Abordagens que não consideram a natureza sócio-cognitiva
de qualquer processo e experiência humana, dicotomizando, de um
lado, o universo intelectual-cognitivo, e, de outro, o social, não
permitirão a percepção da leitura como, a um só
tempo, uma aquisição e uma socialização. Numa
pedagogia da leitura, tal visão não permite associar as
habilidades cognitivas do ser humano à dimensão pública
que toda informação convencionalizada intrinsecamente possui,
suscita e representa. Acreditamos, também, que assim se perde a
relação inevitável que há entre a transformação
lato sensu que o código escrito confere a uma sociedade (aquilo
que a literatura tem chamado letramento), e o que se replica, em nível
ontológico, na cognição humana - a reconfiguração
cognitiva trazida por cada aprendizado e a ressocialização
que ele necessariamente implica (Tomasello, op. cit.). Dessa forma, reconhecemos
que a aquisição e a prática da leitura não
apenas possibilitarão à pessoa recolocar seus papéis
dentro da sociedade – recolocar-se-á também a sua
cognição cumulativa (Gerhardt, 2003).
De nossa parte, numa abordagem sócio-cognitiva para a construção
de qualquer forma de conhecimento, sobretudo a experiência da leitura,
aqui em foco, estaremos potencializando nossa assunção sobre
a não-autonomia da sistematização lingüística
relativamente a qualquer produção de significado e processamento
cognitivo (cf. Bates & Goodman, 1997; Salomão, 1997, 1999),
o que nos leva a imaginar a leitura como resultado de aquisição
e socialização de processos e fenômenos que envolvem
a linguagem como representação, de forma tal que a sua apropriação
também pode reconfigurar o ser humano não apenas socialmente,
mas também cognitivamente. Diante disso, não consideramos
apenas a unidirecionalidade dos processos envolvidos na leitura, e também
não discutiremos um modelo interacional de construção
de significado em outros termos, porque assumimos como princípio
a ação transformadora do meio sobre a cognição,
e da cognição sobre o meio, igualmente.
A consideração desses fatos abre caminhos para a reformulação
da maneira de encarar qualquer fato de linguagem, já que a partir
daí se considera insuficiente o entendimento da leitura como sendo
tão-somente a mera decodificação de sinais escritos.

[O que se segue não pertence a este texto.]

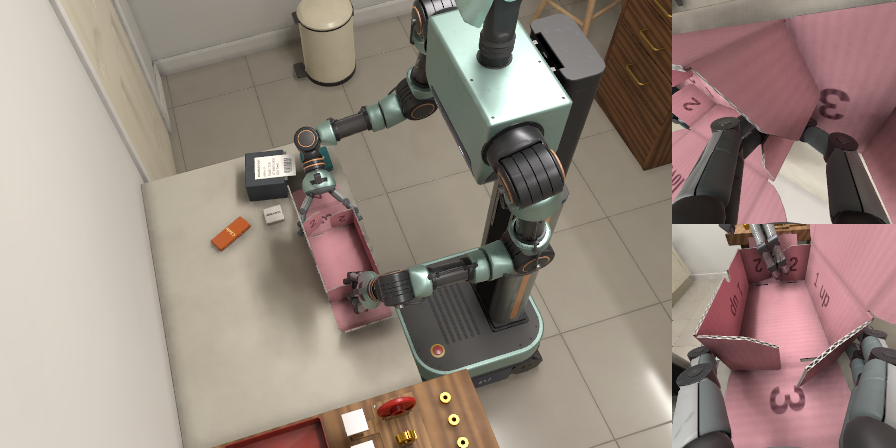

Igualmente, não basta avaliar a construção da leitura
como uma relação bilateral entre sujeitos cujas participações
têm mesmo valor, sendo cada um responsável, de um lado, pela
tarefa de construir significados franqueados pelas formas lingüísticas,
e, de outro lado, recuperar estes significados combinando-os a uma série
de conhecimentos adquiridos previamente. Agora teremos de reconhecer necessariamente
que as formas de relação entre esses sujeitos mediante o
ambiente em que se encontram serão guias importantes para a significação,
porque tais elementos são cruciais para definir quem são
os sujeitos a se relacionar através da linguagem em qualquer modalidade.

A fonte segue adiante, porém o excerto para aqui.